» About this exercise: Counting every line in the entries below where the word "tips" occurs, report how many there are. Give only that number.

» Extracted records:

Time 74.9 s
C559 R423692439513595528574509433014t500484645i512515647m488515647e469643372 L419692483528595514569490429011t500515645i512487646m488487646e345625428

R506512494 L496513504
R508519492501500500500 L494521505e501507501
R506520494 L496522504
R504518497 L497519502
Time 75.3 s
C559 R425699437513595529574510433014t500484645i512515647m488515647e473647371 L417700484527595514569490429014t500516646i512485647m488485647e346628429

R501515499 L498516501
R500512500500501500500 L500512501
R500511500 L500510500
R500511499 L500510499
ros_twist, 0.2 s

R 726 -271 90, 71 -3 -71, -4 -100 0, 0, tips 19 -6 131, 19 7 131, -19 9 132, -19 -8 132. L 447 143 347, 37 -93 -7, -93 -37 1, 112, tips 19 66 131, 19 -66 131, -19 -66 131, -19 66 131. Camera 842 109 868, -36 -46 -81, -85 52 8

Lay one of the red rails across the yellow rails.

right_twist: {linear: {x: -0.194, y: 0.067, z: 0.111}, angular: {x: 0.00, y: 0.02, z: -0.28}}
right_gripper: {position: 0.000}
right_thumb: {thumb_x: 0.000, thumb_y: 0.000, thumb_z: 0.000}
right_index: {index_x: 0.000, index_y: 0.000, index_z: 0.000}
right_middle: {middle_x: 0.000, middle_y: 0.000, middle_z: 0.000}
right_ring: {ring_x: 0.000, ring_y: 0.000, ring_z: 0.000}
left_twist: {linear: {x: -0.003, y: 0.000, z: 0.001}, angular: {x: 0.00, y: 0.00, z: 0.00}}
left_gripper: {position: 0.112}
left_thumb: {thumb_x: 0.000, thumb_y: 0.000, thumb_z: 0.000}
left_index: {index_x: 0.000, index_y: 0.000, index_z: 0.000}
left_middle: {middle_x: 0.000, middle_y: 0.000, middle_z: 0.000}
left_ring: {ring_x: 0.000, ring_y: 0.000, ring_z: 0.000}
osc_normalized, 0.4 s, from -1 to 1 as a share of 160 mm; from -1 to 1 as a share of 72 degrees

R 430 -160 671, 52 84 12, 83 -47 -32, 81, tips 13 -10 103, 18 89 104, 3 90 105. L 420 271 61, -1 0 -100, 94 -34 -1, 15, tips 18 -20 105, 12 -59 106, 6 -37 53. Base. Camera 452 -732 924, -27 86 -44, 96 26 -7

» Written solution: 2